En conséquence, Ruslan Sokolovsky est mis en cause en vertu de deux articles du Code Pénal de la Fédération de Russie : 282 (appel à la haine) et 148 (actions publiques exprimant un manque de respect évident pour la société et engagées afin d’insulter les sentiments religieux des croyants).
Le jeune homme a été arrêté le 2 septembre, très tôt dans la matinée. Les policiers ont pénétré dans son appartement alors que Ruslan dormait. Lors d’une perquisition, on lui a retiré tout le matériel pour l’enregistrement de ses vidéos, ainsi que toutes les éditions de son journal anticlérical.
Le 3 septembre, la Cour pénale d’Ekaterinbourg a décidé de mettre Ruslan Sokolovsky en cellule de détention provisoire pour deux mois. L’audience s’est déroulée à huis clos: ni les journalistes, ni les supporters de Ruslan n’ont pu entrer. Selon l’avocat, le juge a refusé de libérer Sokolovsky sous caution ou avec une assignation à résidence, sans prendre en compte que l’accusé avait à sa charge sa mère handicapée. En vertu de l’article 282, Sokolovsky risque 5 ans de prison, en vertu de l’article 148 – 3 ans.

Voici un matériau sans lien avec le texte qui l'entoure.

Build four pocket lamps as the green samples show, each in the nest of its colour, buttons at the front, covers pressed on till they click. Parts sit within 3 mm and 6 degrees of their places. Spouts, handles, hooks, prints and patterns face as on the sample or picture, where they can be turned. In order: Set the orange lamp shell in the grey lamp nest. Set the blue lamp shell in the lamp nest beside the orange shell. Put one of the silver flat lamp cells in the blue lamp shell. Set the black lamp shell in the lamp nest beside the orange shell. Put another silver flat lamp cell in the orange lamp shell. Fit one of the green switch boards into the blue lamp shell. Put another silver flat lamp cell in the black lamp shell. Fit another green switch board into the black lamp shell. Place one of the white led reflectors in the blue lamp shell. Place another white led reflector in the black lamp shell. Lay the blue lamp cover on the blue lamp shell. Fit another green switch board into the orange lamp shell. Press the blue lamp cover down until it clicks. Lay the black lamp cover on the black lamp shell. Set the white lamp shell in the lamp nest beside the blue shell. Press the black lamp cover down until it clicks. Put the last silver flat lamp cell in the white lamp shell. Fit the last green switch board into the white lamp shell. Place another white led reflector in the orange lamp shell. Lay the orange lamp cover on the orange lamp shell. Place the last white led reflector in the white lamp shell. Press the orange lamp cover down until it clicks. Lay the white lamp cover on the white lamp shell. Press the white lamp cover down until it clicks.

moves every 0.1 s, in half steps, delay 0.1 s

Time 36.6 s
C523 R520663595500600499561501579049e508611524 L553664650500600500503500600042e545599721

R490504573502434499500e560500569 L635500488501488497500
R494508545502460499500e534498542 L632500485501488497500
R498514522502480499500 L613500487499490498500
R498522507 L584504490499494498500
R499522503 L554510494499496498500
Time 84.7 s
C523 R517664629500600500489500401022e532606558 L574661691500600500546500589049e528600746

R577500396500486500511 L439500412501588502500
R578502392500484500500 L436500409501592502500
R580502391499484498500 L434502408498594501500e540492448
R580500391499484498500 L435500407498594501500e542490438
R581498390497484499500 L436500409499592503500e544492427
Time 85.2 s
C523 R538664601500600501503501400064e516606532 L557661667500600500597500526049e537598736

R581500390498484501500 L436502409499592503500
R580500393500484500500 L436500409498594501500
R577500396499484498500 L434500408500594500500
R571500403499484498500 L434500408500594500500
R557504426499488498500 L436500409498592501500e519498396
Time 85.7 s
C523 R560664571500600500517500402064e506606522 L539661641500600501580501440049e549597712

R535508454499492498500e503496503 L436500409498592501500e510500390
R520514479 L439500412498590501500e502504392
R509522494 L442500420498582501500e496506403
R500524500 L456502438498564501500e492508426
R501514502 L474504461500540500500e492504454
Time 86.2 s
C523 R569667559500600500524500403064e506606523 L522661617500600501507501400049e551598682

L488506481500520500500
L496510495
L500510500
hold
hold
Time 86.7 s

Il ne s’agit pas du premier procès en vertu de l’article «les actions publiques exprimant un manque de respect évident pour la société et engagées afin d’insulter les sentiments religieux des croyants» qui a lieu en Russie. En 2013, les membres du groupe Pussy Riot avaient été condamnés à deux ans de prison ferme pour avoir dansé dans la cathédrale du St-Saveur à Moscou. En février 2016, un ancien professeur de l’Université d’Orenbourg avait été condamné à payer 35 000 roubles d’amende pour son article «Méchant Jésus». En avril 2016, le même tribunal qui a condamné Sokolovsky, avait condamné Anton Simakov à suivre un traitement obligatoire, pour un rituel avec une poupée vaudou accompli dans son bureau.